- Introducing award-winning Executive Writer, Independent Filmmaker, director/producer James Theres, retired program coordinator/interviewer Alva Moore Stevenson, and Accounting Coordinator Rosenda Moore.
- The documentary The SixTripleEight (2019) and the soldiers in the unit
- A conversation with the daughters of one of the soldiers in the unit
- The special recognitions the soldiers have received.
James Theres
James is an award-winning Executive Writer at the National Cemetery Administration, Department of Veterans Affairs in Washington D.C. He has received 10 Veterans Affairs national awards for speech writing, feature writing, event planning and media affairs. As an independent filmmaker, he has written, directed, and produced three documentary films, The 30th of May (2016), The Hello Girls (2018), and The SixTripleEight (2019). His films have received over 40 filmmaking awards and have appeared on Mississippi, Kansas, and Wisconsin Public Television; and on national PBS.
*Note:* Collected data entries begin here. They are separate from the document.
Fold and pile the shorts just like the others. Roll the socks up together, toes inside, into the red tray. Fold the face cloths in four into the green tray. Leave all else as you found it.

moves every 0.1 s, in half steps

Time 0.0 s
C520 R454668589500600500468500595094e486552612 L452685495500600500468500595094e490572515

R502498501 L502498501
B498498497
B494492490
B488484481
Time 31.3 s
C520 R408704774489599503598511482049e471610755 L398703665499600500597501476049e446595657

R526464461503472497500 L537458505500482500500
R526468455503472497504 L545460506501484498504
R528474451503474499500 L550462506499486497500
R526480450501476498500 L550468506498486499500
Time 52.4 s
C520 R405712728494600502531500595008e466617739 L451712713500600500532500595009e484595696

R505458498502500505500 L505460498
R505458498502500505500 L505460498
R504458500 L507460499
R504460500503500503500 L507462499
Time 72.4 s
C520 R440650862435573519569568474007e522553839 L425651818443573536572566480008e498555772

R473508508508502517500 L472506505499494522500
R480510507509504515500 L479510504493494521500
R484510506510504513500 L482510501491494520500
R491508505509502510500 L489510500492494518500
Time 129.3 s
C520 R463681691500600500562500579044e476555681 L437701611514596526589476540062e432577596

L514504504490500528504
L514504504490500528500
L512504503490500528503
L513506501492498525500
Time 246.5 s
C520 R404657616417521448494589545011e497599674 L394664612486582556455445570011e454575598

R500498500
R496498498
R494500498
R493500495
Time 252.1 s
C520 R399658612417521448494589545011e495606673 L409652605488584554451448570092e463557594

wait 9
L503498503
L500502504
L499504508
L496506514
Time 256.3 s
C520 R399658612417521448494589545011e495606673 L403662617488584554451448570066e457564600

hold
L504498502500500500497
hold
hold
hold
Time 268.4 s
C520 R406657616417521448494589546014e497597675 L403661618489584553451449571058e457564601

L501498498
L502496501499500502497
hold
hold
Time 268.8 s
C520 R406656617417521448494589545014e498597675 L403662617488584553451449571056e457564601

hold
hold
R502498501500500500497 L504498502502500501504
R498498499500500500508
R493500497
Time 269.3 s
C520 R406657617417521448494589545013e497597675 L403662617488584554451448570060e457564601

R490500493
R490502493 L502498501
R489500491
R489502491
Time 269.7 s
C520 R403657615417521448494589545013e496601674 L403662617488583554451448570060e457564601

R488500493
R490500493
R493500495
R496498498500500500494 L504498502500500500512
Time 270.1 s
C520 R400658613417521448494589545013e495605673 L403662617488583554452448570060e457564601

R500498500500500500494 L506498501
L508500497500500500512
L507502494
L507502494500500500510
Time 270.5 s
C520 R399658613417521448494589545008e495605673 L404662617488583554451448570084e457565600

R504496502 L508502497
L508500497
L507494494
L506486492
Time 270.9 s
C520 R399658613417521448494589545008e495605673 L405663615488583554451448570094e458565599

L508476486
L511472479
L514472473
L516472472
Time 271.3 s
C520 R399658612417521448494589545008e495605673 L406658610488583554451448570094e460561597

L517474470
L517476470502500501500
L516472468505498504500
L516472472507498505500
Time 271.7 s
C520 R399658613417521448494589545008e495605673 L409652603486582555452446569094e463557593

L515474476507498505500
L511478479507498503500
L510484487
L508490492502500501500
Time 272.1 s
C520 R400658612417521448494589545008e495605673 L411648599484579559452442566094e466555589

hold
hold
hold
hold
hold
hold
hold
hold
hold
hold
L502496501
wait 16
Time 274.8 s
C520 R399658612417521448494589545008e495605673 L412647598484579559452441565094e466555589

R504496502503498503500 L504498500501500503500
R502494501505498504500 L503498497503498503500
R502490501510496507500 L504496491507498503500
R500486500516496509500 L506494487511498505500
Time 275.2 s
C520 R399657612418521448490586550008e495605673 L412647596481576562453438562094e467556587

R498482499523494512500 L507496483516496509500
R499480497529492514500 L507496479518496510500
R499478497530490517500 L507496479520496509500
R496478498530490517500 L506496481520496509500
In 2019, for his documentary The Hello Girls, James received the prestigious Daughters of American Revolution (DAR) Media and Entertainment Award, and a Special Recognition Award from the U.S. Army Women’s Foundation. On November 11, 2018, the 100th anniversary of the WWI Armistice, James screened The Hello Girls in Chaumont, France, the former headquarters of General John J. Pershing and the American Expeditionary Force (AEF). His next film, The SixTripleEight, received a Special Recognition Award from the Congressional Black Caucus. In May 2019, the SixTripleEight screened throughout the UK at the invitation of the U.S. Ambassador to the Court of James, Robert Wood Johnson.
His work has screened at film festivals in the United States, England, India, South America and Taiwan; and at public institutions such as the Women in Military Service to America (WIMSA) museum, the National Archives in Washington D.C., National WWI Museum in Kansas City, National WWII Museum in New Orleans, the Harry S. Truman Presidential Library in Independence, Mo, and the Jimmy Carter Presidential Library in Atlanta, Ga.
The SixTripleEight and The Hello Girls documentaries have inspired Congress to submit legislation for both groups of women to receive the Congressional Gold Medal.
More information: https://lincolnpennyfilms.com
Alva Moore Stevenson
Alva is a retired program coordinator and interviewer in UCLA Library Special Collections and Center for Oral History Research. Her 37-year career focused on collections and oral histories related to African Americans in Los Angeles. In addition her research interests are the history of Blacks in Mexico and the historical and genealogical connections between Afro Mexicans and African Americans.
Rosenda Moore
Rosenda is Accounting Coordinator for the Finance Dept at Museum of Contemporary Art, Los Angeles, for the past 30 years, focused on recording of income, expenses, record-keeping, document research, for an organization with a multi-million-dollar budget, representing a world-renowned art collection spanning from 1940’s – through today’s emerging artists.